Second, the EP’628 patent was set to expire on February 15, 2020. Therefore, the PI, if issued, would just last for a few weeks.

The judge stated that the PI would be justified if IPCom could demonstrate that the infringement of the patent was likely, but also that the absence of a PI would cause harm which could not be repaired by damages. The judge further stated that the negative economic consequences for the defendants should also be taken into account, and more specifically whether they could be adequately repaired if the patent were ultimately found invalid or not infringed.

IPCom argued that it would suffer irreparable harm in the absence of a PI due to the annihilation of the value of its patent portfolio.

The judge was unpersuaded, as IPCom cannot lose any market share, because it does not market any devices. The sole harm suffered by IPCom is the lack of license revenues, which can be repaired by damages to be set by the court at a later stage.

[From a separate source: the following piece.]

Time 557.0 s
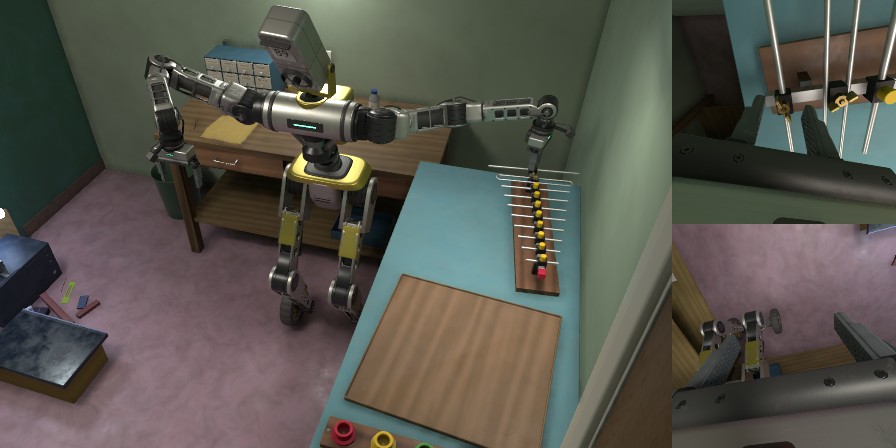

The judge further noted that a PI would have long-lasting effects on the market even after the upcoming expiry of the patent on February 15, 2020, since the public would turn away from the Motorola, Lenovo, ThinkPad and Yoga devices. The loss of income would thus be very large. In addition, a recall of products from the market would tarnish the corporate image of the defendants in the long run and significantly disrupt distribution networks. In short, the PI and recall of products from the market would result in negative economic consequences which could not be adequately repaired by damages, if IPCom were to ultimately not prevail on the merits.

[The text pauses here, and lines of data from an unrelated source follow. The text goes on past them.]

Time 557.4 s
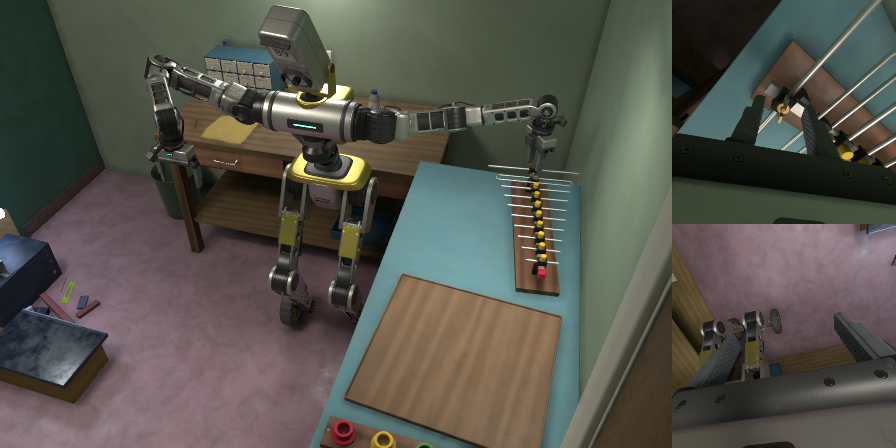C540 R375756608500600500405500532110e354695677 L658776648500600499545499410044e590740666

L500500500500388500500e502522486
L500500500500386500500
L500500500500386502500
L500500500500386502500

The judge’s conclusion was the following:

[…] The requested measures, set to last for a few weeks in view of the expiry date of the patent of February 15, 2020, are manifestly disproportionate and may result in an imbalance in the situation of the parties conferring an undue advantage to the patentee which may then be able to impose a license not meeting with FRAND requirements. 

Frankly, I don’t really see how the judge could possibly have decided otherwise. The message is clear: SEP owners need to be more reasonable when they go to court.

In the meantime, the parties seem to be back to square one.


CASE REFERENCES:

Cour d’appel de Paris, pôle 5 chambre 16, March 3, 2020, Lenovo Inc. et al. v. IPCom GmbH & Co. KG, RG No. 19/21426.

Tribunal judiciaire de Paris, ordonnance de référé, January 20, 2020, IPCom GmbH & Co. KG v. Lenovo SAS et al., RG No. 19/60318.